Another embodiment describes a method for sharing and exchanging information between devices in a shared resource computing environment. In one example, the method includes detecting a location of each of a number of peripheral devices sharing a common server, and determining a position of each of the peripheral devices. The method also includes associating an avatar to each of the peripheral devices. In one embodiment, the avatar may be configured to represent a user of the peripheral device for the purpose of sending and receiving documents between sessions operative on the server. Further, the method may include authenticating each user of a peripheral device to a session operative on the server. The method also may include generating a GUI for displaying the avatars within a representation of the physical environment. In one embodiment of the method, the avatars are displayed on the GUI in a spatially relative position corresponding to the physical location of each of the peripheral devices within the physical environment.

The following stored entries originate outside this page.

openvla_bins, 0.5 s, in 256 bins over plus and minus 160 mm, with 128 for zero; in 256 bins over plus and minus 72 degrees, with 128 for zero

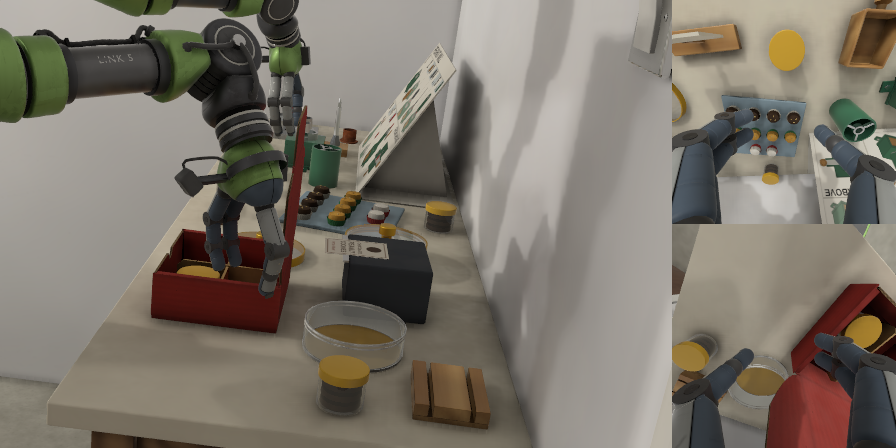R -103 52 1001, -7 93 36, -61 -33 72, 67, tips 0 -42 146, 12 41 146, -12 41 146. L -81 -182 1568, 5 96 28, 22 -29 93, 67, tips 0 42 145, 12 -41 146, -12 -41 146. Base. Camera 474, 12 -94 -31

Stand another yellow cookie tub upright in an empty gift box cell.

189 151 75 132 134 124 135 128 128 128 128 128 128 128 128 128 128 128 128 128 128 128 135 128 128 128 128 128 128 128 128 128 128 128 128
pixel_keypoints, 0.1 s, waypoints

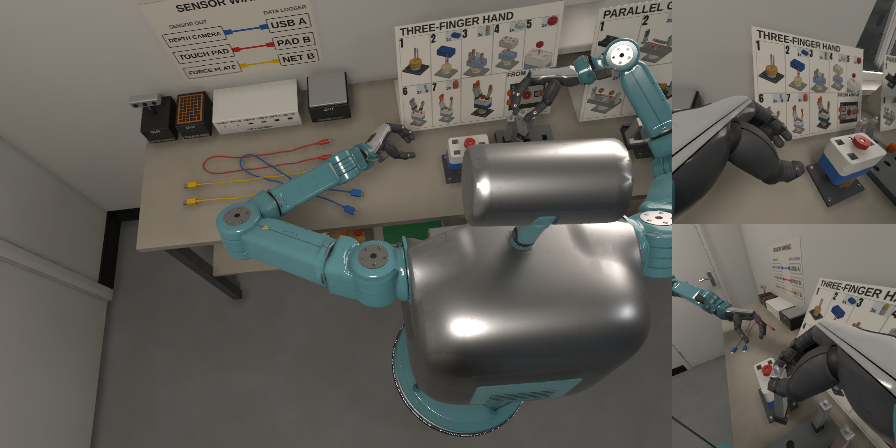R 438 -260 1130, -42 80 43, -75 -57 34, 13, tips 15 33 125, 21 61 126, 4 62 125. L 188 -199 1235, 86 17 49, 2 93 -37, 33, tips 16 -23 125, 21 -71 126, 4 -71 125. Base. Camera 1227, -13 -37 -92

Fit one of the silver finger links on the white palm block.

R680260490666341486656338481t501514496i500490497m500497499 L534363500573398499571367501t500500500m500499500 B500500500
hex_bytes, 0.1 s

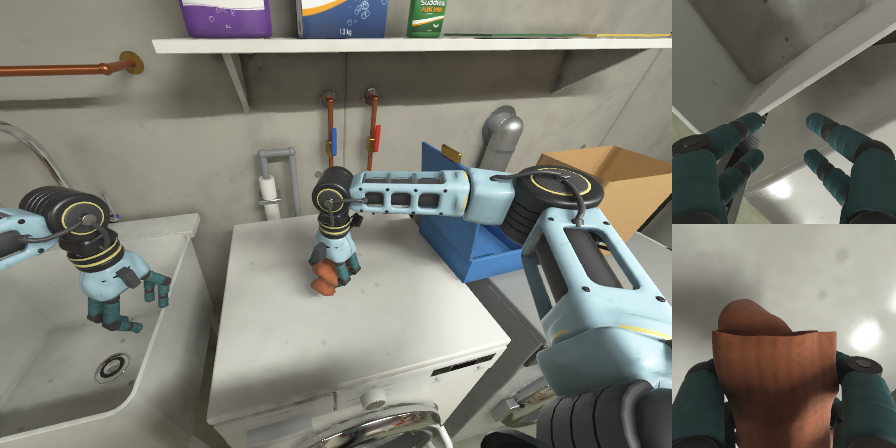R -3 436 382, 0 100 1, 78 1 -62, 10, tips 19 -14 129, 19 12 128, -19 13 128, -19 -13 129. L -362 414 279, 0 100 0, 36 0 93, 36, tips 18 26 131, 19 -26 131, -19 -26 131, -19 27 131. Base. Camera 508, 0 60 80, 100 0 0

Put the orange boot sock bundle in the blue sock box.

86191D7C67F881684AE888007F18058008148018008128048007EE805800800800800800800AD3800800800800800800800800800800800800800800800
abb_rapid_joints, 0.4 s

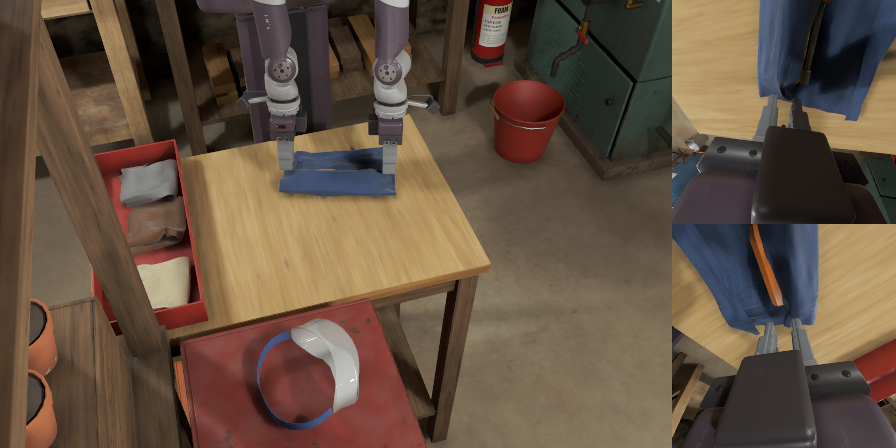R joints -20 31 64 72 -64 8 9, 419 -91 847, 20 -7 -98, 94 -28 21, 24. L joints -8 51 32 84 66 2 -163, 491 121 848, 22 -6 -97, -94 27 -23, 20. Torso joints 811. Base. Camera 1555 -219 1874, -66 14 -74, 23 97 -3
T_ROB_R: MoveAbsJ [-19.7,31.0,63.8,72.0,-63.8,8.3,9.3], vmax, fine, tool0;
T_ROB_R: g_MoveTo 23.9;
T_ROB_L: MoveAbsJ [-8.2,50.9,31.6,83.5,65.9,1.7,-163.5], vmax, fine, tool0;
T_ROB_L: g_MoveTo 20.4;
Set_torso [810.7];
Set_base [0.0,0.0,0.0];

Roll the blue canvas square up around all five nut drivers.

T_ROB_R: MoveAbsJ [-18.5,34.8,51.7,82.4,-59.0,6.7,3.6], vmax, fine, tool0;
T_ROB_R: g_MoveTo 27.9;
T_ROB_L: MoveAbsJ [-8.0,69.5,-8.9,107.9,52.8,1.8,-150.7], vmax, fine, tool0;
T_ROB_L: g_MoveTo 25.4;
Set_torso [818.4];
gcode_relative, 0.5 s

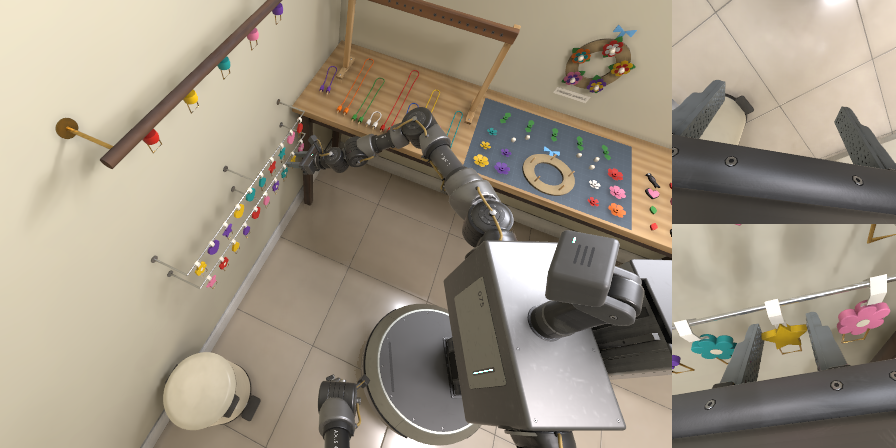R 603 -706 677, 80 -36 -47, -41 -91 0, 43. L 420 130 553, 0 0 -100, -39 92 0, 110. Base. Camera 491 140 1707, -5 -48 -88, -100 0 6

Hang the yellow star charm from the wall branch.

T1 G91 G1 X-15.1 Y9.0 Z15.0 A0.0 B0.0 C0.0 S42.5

In a further embodiment, a method for sharing and exchanging information between devices in a shared resource computing environment includes authenticating a user of a peripheral device to a session operative on the server in the environment. The method includes generating a GUI to display a representation of the environment, and to display an avatar of the user of the peripheral device. The method further includes sending a document to the peripheral device. For example, the document may be sent using a drag and drop operation of a symbol of the document to the avatar of the user of the peripheral device. In an embodiment, the drag and drop operation is performed via the GUI. In an embodiment of the method, the document being sent may be open for viewing and or editing at the time it is sent.

BRIEF DESCRIPTION OF THE DRAWINGS

The Detailed Description is set forth with reference to the accompanying figures. In the figures, the left-most digit(s) of a reference number identifies the figure in which the reference number first appears. The use of the same reference numbers in different figures indicates similar or identical items.

FIG. 1 is a schematic diagram of a logical layout of an illustrative architecture of an SRC system including a server and multiple peripheral devices.

FIG. 2 is a schematic diagram of a physical layout of the illustrative architecture of FIG. 1.

FIG. 3 is a block diagram of an illustrative SRC server usable in the architecture of FIG. 1.

FIG. 4 is a schematic diagram illustrating moving and/or sharing a document between peripheral devices, according to an example embodiment.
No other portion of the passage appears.